To better safeguard your valuable resources, Zentific implements a credential store using industry-standard encryption mechanisms.  To do so, we utilize public key cryptography. This means that your data is protected by using a pair of keys for encryption: a public key, which encrypts data, and a corresponding private, or secret key for decryption. 

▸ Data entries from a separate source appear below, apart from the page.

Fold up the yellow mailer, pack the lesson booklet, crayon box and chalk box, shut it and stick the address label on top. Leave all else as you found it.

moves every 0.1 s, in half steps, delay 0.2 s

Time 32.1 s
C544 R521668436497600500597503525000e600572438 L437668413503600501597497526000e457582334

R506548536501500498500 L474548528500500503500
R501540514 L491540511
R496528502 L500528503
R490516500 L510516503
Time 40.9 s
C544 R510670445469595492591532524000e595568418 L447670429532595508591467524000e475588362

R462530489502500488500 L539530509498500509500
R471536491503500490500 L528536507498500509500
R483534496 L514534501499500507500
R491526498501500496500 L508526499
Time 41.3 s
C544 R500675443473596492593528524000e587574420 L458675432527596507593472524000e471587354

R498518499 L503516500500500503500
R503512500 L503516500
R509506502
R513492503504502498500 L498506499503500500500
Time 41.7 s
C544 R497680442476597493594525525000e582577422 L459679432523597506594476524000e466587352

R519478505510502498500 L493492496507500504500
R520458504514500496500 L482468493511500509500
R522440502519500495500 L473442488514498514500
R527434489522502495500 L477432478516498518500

The Zentific architecture is highly modular, and this fact can be used to improve security posture. Our application server, zrpc, holds the public key in its possession, and the private key is stored alongside the Zentific scheduler, zensched. Because public and private keys can (and should) be separated, it is possible to better secure your data. Toward that end, we very strongly recommend running zrpc on a server distinct from that running zensched.  By utilizing this configuration, zrpc can be placed in a client- or customer-facing position that may by necessity be more exposed to threats on the network and elsewhere. At the same time, zensched can be placed on a server with greater access to your internal resources, without being directly exposed to outside threats.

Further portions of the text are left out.